In the international market, Gold prices rose on Tuesday, inching up from a more than eight-month low, as a retreat in the dollar and US Treasury yields lifted demand for the safe-haven metal.
Spot gold was up 0.8 per cent at $1,736.46 per ounce by 1.52 p.m. ET (1852 GMT), after falling to $1,706.70 earlier in the session, its lowest since June 15.
US gold futures settled up 0.6 per cent at $1,733.60 per ounce.
"Gold surges near session highs as yields and USD dip," said Tai Wong, a trader at investment bank BMO in New York. "Gold's $30 rally from the lows in Asia suggests that investors and short-term speculators are bargain-hunting and triggering short covering as well.
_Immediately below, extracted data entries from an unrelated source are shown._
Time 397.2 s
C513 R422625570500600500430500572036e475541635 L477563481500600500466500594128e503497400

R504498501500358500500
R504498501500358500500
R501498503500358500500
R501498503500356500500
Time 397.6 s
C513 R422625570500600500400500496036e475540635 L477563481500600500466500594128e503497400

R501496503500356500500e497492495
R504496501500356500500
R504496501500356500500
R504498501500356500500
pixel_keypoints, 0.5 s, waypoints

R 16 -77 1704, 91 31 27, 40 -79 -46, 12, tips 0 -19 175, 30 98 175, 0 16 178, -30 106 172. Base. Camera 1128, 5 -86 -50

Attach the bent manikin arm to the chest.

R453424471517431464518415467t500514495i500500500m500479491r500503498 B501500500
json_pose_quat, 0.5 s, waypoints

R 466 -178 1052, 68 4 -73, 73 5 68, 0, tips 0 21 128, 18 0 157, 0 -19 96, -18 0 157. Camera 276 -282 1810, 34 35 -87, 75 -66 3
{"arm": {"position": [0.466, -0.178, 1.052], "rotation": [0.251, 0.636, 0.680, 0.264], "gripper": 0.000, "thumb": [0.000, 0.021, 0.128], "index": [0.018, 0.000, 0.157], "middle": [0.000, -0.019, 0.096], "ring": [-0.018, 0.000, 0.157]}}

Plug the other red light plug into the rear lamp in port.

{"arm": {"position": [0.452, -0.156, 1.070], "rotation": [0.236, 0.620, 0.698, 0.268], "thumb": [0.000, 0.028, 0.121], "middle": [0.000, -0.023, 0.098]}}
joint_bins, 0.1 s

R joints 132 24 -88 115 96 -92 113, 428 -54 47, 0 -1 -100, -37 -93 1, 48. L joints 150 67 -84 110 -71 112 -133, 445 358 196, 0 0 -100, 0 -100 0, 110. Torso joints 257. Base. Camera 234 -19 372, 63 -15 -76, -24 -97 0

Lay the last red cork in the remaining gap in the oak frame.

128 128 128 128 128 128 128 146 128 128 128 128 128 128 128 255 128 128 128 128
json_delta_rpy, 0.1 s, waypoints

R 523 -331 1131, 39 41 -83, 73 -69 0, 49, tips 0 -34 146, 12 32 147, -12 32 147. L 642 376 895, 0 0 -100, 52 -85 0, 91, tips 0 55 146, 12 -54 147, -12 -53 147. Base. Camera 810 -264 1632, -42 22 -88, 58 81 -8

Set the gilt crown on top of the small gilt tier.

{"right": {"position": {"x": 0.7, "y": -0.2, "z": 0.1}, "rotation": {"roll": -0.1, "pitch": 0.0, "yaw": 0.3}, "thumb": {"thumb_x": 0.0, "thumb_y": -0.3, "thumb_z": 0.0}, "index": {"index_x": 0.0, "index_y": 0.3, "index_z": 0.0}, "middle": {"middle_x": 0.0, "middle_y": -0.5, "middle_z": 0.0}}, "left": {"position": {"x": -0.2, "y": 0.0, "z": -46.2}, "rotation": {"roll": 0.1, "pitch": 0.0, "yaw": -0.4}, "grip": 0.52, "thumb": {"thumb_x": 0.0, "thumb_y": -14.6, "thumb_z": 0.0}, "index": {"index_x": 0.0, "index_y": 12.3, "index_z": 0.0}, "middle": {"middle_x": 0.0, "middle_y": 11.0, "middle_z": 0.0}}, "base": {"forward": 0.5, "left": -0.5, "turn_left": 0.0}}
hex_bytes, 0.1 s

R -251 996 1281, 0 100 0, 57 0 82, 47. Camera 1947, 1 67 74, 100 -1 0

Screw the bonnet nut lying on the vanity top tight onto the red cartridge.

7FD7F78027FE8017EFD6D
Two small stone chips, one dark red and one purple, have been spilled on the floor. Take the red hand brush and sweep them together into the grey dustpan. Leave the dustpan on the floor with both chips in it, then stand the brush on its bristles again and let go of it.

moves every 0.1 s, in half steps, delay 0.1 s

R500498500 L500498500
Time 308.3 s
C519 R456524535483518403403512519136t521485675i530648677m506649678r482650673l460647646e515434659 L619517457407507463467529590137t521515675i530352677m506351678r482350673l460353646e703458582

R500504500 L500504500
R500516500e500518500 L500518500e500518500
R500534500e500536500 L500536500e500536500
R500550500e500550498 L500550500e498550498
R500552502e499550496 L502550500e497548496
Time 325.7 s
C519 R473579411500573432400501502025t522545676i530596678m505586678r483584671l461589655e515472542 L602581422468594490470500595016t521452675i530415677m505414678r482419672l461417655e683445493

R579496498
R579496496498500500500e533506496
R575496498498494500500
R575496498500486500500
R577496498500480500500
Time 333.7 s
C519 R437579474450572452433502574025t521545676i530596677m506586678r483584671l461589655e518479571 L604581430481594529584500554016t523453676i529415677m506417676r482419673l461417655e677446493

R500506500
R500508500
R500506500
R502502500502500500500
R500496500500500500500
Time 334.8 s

A close above $1,725 per ounce would be considered by many a key reversal day."
The dollar index slipped 0.3 per cent after hitting a nearly four-week high against its rivals, making gold less expensive for holders of other currencies.
Further supporting gold, benchmark US Treasury yields eased from a one-year high hit last week, while US stocks dipped after strong gains on Monday.
"The main dilemma right now for the gold bulls is the rising short-term US Treasury yields," said Bob Haberkorn, senior market strategist at RJO Futures.
"Despite the US Federal Reserve being very accommodative with stimulus, with low rates for the extended period of time, in the short term, we have to deal with these rising short-term rates."
While gold is considered a shield against inflation, higher yields threaten that status as they increase the opportunity cost of holding bullion.